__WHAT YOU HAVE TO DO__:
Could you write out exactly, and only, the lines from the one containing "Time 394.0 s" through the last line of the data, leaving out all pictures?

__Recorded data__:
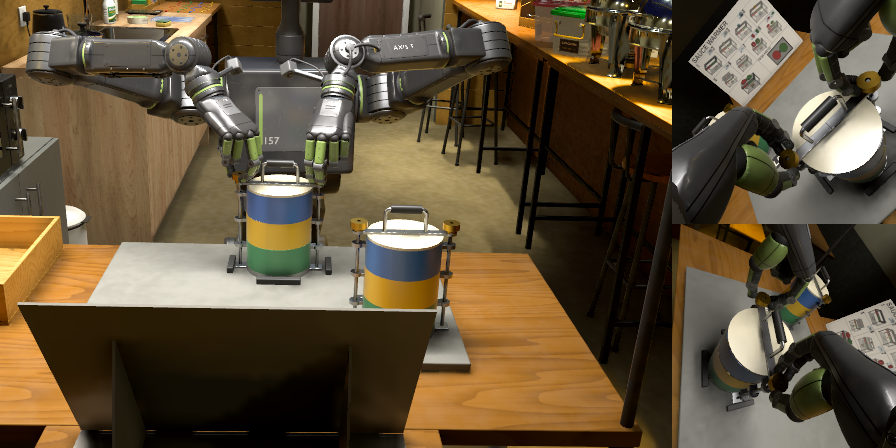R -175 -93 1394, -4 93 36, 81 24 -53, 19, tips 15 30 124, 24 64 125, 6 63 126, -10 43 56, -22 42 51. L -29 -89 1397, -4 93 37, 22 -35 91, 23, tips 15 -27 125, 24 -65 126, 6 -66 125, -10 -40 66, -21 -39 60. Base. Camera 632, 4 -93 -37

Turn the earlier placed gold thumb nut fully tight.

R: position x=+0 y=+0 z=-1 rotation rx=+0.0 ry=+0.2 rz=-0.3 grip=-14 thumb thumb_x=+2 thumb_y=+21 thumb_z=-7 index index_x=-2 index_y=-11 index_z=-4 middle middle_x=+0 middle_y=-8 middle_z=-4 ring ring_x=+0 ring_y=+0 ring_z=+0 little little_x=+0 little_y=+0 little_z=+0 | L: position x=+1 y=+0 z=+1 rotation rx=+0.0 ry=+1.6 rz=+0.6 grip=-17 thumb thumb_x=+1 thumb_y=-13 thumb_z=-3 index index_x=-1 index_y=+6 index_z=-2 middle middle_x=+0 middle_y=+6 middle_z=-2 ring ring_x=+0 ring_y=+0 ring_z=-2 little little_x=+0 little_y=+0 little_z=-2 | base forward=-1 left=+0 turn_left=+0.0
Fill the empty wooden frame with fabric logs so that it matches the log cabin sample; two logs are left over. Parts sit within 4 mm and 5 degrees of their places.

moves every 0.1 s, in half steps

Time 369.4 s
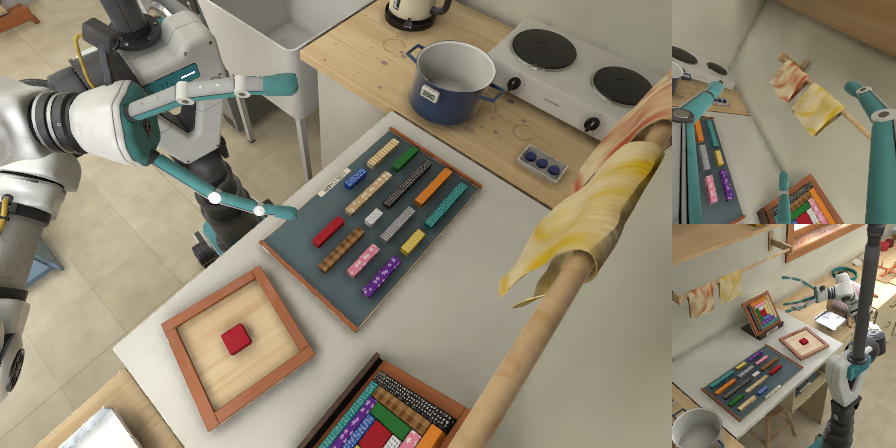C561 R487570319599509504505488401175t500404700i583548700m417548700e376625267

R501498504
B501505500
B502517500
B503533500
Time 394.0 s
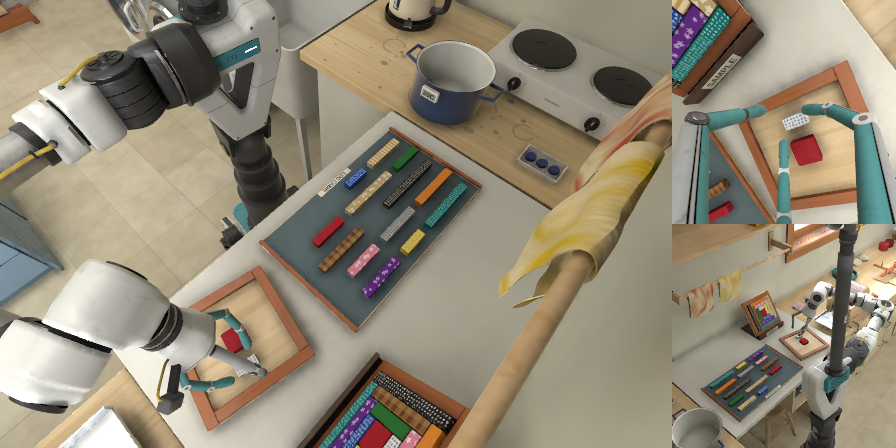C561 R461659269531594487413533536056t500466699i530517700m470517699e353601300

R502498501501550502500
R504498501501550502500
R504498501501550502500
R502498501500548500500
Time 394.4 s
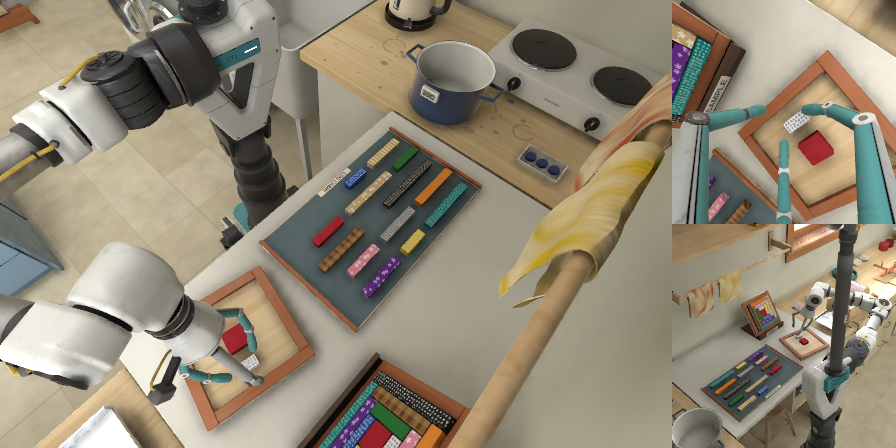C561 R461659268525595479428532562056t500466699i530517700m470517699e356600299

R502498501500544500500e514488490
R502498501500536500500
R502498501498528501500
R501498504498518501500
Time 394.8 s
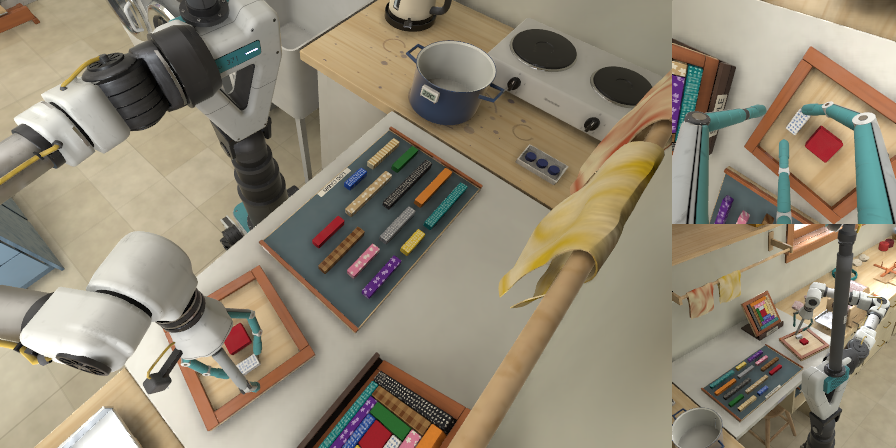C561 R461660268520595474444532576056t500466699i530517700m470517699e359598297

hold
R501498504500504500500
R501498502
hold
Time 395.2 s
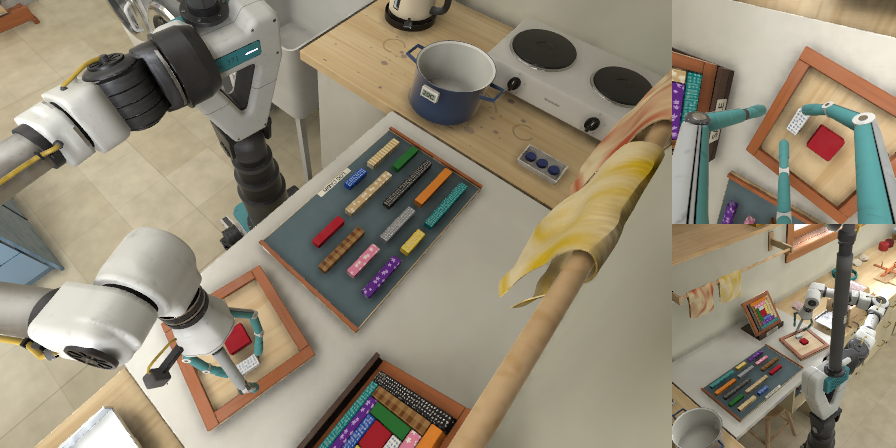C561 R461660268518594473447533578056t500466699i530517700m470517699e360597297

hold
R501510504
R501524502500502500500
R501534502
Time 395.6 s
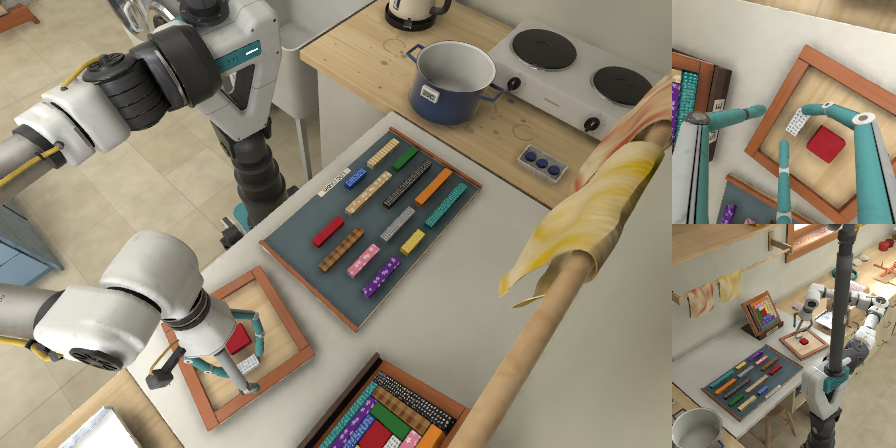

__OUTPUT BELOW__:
Time 394.0 s
C561 R461659269531594487413533536056t500466699i530517700m470517699e353601300

R502498501501550502500
R504498501501550502500
R504498501501550502500
R502498501500548500500
Time 394.4 s
C561 R461659268525595479428532562056t500466699i530517700m470517699e356600299

R502498501500544500500e514488490
R502498501500536500500
R502498501498528501500
R501498504498518501500
Time 394.8 s
C561 R461660268520595474444532576056t500466699i530517700m470517699e359598297

hold
R501498504500504500500
R501498502
hold
Time 395.2 s
C561 R461660268518594473447533578056t500466699i530517700m470517699e360597297

hold
R501510504
R501524502500502500500
R501534502
Time 395.6 s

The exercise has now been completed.